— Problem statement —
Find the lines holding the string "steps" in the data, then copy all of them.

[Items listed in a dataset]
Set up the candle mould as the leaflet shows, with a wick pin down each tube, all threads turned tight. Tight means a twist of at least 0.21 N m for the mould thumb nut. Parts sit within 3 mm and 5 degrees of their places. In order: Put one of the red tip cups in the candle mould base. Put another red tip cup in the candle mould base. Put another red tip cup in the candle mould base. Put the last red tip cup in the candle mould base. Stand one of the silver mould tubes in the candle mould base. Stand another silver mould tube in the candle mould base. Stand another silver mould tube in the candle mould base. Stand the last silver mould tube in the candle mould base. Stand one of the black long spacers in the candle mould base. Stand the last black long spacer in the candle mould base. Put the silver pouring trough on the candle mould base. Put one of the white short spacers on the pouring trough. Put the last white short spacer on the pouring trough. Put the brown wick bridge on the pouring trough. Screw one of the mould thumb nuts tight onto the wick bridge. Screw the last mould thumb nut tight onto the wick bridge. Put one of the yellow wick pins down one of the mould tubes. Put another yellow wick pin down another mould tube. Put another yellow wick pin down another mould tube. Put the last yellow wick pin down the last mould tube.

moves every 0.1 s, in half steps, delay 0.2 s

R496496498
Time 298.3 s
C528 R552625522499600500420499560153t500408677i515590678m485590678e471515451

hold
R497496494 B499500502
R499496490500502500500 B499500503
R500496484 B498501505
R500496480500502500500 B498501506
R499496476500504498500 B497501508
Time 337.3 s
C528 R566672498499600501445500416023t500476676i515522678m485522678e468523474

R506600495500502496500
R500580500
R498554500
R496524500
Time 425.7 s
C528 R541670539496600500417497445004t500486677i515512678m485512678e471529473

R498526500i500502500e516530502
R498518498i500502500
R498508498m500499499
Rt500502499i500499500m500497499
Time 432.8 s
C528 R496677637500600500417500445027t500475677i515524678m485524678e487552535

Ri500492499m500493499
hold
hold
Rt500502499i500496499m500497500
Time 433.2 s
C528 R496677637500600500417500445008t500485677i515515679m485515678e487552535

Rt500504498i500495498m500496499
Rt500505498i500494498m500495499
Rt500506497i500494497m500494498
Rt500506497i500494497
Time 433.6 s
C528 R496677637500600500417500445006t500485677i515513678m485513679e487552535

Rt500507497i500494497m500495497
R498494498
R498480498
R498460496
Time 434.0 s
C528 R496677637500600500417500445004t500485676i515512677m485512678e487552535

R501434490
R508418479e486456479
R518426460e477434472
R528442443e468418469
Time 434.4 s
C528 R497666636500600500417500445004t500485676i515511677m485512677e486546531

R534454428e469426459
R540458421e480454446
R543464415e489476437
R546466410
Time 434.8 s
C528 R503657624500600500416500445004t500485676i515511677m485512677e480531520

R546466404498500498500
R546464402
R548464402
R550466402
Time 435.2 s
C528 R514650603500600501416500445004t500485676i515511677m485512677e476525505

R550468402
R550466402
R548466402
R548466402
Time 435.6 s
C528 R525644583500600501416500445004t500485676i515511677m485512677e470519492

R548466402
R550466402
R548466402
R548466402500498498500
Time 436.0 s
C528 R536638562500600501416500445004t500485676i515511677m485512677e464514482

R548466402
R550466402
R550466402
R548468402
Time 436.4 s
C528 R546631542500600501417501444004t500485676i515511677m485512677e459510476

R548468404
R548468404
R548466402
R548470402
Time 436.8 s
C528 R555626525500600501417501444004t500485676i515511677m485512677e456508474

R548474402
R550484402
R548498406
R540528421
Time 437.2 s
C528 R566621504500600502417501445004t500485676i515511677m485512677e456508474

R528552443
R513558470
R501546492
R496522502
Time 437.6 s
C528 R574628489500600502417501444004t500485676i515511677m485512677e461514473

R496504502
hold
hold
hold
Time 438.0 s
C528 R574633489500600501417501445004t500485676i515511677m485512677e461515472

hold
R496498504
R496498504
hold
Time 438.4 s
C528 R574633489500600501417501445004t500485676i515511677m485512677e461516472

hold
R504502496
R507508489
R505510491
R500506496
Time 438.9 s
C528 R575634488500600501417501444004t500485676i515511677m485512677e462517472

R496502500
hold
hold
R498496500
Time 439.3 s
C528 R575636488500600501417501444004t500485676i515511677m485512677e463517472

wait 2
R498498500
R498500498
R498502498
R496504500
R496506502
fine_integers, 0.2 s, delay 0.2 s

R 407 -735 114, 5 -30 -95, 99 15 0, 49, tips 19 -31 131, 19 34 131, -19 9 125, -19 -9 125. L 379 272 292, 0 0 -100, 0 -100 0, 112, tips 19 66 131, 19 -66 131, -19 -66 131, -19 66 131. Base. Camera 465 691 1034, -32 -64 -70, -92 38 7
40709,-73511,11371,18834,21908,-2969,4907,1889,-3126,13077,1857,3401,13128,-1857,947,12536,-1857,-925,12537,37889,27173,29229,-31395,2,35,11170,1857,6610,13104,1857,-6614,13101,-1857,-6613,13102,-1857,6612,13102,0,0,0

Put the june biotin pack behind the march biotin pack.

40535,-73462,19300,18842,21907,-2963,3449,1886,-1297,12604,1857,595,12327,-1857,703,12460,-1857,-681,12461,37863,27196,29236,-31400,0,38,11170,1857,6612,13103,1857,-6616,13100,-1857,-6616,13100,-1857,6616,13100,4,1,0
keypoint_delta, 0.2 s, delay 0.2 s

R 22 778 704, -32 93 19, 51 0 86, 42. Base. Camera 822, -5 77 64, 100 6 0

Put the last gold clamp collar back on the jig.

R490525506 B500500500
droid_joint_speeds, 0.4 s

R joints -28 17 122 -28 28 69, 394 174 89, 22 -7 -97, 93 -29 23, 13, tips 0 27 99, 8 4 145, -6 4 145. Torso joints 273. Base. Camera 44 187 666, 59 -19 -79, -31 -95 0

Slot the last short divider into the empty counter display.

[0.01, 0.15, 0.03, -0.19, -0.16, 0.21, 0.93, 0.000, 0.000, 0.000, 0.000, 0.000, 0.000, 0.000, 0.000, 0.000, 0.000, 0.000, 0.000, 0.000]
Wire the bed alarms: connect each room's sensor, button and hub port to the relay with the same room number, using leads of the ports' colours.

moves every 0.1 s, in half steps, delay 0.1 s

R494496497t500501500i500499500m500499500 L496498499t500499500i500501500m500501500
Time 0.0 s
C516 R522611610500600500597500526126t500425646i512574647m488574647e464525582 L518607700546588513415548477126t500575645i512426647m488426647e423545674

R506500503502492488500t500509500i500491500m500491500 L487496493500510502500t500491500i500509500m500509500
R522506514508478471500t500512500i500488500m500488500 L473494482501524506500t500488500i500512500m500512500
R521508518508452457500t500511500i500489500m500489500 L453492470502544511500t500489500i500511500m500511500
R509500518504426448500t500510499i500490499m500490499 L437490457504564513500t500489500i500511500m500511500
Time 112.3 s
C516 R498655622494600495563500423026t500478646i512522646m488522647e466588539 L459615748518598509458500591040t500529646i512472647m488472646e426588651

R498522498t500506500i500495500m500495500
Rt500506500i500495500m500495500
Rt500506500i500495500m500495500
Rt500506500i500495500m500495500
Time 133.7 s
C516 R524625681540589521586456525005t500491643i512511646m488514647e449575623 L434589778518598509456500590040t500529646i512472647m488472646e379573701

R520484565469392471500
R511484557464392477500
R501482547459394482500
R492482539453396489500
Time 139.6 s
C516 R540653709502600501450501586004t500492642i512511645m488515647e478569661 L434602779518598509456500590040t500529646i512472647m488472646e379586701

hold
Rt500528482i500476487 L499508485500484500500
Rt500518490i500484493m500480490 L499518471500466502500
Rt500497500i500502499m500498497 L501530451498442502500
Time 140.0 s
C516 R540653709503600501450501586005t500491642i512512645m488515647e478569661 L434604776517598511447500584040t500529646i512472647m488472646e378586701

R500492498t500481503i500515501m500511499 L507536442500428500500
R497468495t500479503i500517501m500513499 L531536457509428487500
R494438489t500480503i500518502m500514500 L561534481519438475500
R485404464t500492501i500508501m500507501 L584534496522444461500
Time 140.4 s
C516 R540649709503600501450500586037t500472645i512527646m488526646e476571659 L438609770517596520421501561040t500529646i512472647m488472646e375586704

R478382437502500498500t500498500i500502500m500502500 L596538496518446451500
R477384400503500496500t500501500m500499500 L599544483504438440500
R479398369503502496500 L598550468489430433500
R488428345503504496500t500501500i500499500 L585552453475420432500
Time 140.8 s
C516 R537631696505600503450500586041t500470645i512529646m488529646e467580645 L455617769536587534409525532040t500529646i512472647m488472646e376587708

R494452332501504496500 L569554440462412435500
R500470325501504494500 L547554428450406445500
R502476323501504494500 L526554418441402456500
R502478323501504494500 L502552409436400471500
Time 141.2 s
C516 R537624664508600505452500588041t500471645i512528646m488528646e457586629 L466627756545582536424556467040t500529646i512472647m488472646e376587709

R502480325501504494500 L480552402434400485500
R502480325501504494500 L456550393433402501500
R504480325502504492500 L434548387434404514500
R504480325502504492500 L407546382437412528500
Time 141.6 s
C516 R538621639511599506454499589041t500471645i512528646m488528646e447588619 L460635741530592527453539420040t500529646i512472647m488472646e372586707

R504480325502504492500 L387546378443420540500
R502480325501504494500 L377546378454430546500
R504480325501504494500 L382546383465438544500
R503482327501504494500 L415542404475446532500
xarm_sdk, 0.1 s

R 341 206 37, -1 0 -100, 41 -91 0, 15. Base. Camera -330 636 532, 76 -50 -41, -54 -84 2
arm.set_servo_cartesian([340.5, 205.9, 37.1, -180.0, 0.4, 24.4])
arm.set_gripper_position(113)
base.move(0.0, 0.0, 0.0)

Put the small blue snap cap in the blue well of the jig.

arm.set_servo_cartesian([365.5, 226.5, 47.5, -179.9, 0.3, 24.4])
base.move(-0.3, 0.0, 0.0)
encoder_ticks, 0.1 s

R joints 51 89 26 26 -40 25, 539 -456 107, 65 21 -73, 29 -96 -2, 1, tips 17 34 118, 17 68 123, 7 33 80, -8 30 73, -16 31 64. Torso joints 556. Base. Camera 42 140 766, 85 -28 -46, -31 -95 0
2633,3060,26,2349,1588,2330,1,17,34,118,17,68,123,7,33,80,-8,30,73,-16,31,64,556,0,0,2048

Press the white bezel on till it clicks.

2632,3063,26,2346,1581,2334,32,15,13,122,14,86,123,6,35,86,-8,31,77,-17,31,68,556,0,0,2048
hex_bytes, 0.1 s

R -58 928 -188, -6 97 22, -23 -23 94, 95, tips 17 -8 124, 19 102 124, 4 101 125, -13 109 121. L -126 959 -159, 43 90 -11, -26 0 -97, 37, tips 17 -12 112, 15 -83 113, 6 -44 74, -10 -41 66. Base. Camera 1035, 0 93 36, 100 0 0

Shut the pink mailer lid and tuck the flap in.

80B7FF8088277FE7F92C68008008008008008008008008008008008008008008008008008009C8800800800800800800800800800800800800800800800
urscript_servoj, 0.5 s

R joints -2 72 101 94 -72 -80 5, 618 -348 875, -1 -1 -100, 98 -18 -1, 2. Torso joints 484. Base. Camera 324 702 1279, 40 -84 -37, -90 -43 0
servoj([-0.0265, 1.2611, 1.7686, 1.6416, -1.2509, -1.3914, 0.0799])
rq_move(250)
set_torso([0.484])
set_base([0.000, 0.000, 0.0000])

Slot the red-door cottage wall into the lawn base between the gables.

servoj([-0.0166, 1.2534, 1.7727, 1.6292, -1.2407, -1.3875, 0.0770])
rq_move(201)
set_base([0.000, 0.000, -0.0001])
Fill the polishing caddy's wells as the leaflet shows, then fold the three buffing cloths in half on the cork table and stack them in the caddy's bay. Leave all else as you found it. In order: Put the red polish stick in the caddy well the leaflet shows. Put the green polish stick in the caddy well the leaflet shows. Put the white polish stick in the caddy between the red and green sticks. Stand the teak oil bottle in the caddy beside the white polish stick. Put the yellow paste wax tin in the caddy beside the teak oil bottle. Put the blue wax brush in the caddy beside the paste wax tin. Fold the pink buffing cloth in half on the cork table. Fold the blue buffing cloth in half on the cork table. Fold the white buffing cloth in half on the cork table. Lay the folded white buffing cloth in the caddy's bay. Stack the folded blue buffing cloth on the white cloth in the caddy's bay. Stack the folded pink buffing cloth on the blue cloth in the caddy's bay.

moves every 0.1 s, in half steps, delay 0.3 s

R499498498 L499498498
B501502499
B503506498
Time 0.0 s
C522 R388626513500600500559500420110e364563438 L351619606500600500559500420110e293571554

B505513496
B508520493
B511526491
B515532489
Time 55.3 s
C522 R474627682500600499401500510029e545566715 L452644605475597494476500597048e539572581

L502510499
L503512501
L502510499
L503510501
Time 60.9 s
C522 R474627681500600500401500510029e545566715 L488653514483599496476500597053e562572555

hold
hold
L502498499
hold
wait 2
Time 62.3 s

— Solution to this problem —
moves every 0.1 s, in half steps, delay 0.2 s
moves every 0.1 s, in half steps, delay 0.1 s
moves every 0.1 s, in half steps, delay 0.3 s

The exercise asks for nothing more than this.